The first question I'm asking is mostly a matter of avoiding an Evil Triangle:

-Don't want the books to be too 'weeby' (Solution: Avoid honorifics like -kun, -san, -senpai, -sensei, etc. as well as stuff like "oni-chan" and the like)
-Don't want the books to be too 'historical' (ie. I'm pointedly avoiding using words that are over-associated with Japan: Swords are swords, not 'katanas', the Emperor is an Emperor, not a 'Shogun', Assassins are assassins, not 'ninja', etc.)
-Don't want the books to just be a regular YA fantasy but with characters having names like Haruka, Takumi, Saburo, etc. etc. (mostly to be solved with more subtle touches, like kitsune and oni and the like)
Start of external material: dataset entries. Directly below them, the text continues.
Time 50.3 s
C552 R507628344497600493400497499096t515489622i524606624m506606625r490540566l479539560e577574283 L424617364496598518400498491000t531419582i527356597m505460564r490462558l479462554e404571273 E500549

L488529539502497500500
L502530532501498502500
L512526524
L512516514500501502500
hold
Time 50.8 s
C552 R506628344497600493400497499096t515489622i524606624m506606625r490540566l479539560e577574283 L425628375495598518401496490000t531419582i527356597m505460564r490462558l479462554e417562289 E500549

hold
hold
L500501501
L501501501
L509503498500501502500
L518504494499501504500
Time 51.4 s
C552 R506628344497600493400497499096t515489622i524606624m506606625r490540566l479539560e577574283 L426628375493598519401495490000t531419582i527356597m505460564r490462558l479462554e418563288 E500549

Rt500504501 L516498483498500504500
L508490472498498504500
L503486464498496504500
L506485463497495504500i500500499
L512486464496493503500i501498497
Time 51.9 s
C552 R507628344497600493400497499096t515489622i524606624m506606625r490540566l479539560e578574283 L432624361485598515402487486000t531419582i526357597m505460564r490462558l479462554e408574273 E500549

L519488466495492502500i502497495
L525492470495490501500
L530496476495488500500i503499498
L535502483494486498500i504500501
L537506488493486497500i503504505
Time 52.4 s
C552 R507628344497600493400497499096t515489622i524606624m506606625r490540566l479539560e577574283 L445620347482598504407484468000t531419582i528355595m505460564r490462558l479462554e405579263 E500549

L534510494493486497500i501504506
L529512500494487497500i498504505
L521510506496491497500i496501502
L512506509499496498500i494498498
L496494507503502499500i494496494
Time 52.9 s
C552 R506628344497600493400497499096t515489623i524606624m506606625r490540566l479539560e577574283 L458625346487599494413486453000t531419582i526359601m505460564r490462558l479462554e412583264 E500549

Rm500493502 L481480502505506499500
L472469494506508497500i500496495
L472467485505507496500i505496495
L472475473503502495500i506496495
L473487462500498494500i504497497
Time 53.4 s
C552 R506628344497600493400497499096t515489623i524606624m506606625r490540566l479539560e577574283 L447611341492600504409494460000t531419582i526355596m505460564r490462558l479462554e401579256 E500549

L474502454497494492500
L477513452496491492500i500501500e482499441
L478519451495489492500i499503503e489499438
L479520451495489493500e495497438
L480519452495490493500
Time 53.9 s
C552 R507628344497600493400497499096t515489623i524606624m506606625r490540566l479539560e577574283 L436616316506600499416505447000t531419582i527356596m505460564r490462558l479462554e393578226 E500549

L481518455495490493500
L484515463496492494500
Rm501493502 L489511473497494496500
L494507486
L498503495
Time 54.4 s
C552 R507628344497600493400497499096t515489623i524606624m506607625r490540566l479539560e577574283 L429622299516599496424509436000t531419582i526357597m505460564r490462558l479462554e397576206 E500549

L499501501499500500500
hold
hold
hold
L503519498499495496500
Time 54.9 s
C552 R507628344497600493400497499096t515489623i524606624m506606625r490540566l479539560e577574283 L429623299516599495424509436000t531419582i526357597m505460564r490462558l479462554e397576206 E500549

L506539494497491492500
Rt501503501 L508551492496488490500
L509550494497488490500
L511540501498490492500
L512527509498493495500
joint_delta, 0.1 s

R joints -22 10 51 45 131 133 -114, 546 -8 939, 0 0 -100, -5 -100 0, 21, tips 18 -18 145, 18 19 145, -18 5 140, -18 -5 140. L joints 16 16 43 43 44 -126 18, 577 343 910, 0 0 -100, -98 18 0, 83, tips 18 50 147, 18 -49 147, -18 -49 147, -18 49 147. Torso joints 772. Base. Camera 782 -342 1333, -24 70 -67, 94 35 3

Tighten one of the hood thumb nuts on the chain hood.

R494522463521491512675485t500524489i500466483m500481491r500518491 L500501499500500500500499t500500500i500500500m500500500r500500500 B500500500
Do you have any tips on avoiding said Evil Triangle?
This project sounds really neat! But I feel like you might be overthinking this, to be honest. What makes something weeby to me is when a work gets stuff wrong (especially if it’s obviously pulling from a pop culture reference rather than history/myth), or fetishizes things as “better” than other parts of the world while glossing over issues that were/are a thing in Japan. The word choice doesn’t matter too much unless it’s going overboard - like I agree about not including honorifics, although even then some are reasonably well-known like sensei and seeing one or two in context to mark a serious difference in decorum wouldn’t bother me.

It might help you to think about what you want the draw to be for a reader - are you looking for readers interested in the Japanese angle of this? Because then minimizing it doesn’t really do you any favours IMO.